We didn’t need miles of riding to be wowed. We meandered through cedar-populated bottomlands, caught glimpses of sylvan glades, and skirted emerald green water in quiet coves.
The Dark Mountain course boasts major ups and downs, but overall, the club’s trail boss, Jim Horton, and his core group of seven or so now-expert trail builders have created an exciting layout that’s admirably accessible to nonexperts. Horton and his cohorts are virtuosos when it comes to designing roller coaster rides that are as exciting going in one direction as they are in the opposite direction.
That was obvious after our Dark Mountain ride when we sailed down the OVT from the visitor center to circle a two-mile side-circuit called Shiner’s Run. The trail deceptively milks a topographic line for what seems to be a rousing downhill, but somehow doesn’t require much of a climb on the way back.
Hikers use these trails, too, so most are mini road grades. But the mountain biking mission shines through on luge-like bermed turns. This trail-building technique makes hooting and hollering thrill rides out of corkscrew switchbacks. These turns and artfully executed elevation changes give Kerr Scott a freedom and flow you truly must ride to appreciate.
Careful trail design—Horton strives to keep all grades at less than 10 percent—and soil underlain by bedrock easily thwart erosion and create almost perfect conditions for preservation and recreation. As evidence, I saw only one puddle during our ride. “Our trails are pretty dry right after it stops raining,” Horton says.

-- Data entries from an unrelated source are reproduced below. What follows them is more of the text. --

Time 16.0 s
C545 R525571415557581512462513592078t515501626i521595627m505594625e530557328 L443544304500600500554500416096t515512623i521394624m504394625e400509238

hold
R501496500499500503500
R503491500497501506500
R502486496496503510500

As we rode the Warrior Creek track, I became even more impressed. It’s hard to believe, but each consecutive system these folks complete exhibits stronger composition and delivers a bigger bang. But the group doesn’t forsake old territory for the latest and greatest project, Eller says the crews are, “constantly tweaking the older trails. It’s a never-ending process.”
Behind the Berms
Horton envisions a 50-mile trail system, so Kerr Scott seems destined for further greatness. If all this trail building sounds impossible under strapped federal budgets, it is. The credit for the explosion of work goes to volunteers, as well as the Corps of Engineers.
The spark came in 2002, after the Brushy Mountain Cycling Club landed a trail construction seminar from the Subaru/International Mountain Biking Association Trail Care Crew. Then came grants from biking organizations and companies, including REI, Lowe’s, and Burn Energy Drinks (the latter a sponsor of the club’s BURN 24 Hour Challenge, one of two major races held here). Wilkesboro gave $10,000, which was spent on a mini bulldozer, “a watershed purchase for the lake’s trail effort,” says Eller.
By 2006, after 5,000 hours of volunteer work, the first section of the OVT opened as an encore to the Dark Mountain circuit which was already earning accolades, including a National Recreation Trail designation. The following year, Kerr Scott and its trails were named Project of the Year by the Corps of Engineers.
Of course, without the Corps’ cooperation, trail building wouldn’t be possible. “We look at it like the old song, ‘This Land is Your Land,’ ” Eller says. “We’re going to bend over backwards to make this area better for the public. When you have as many dedicated public partners as we do, how can you say no? It’s really gratifying to see people with bikes pull in here every day from all over North Carolina and the nation.”
With the sun dipping low and energy flagging, my buddy and I realized at the same moment that we’d been having too much fun and got sucked too far into the loop to get back on time. So when we saw a picnic table through the trees, we shouldered our bikes and bushwhacked up to the campground. As we stood panting on the road, the lull sparked the first post-ride revelation from Gerry, “Whew,” he wheezed, “that’s gotta be the best time I’ve ever had on dirt.”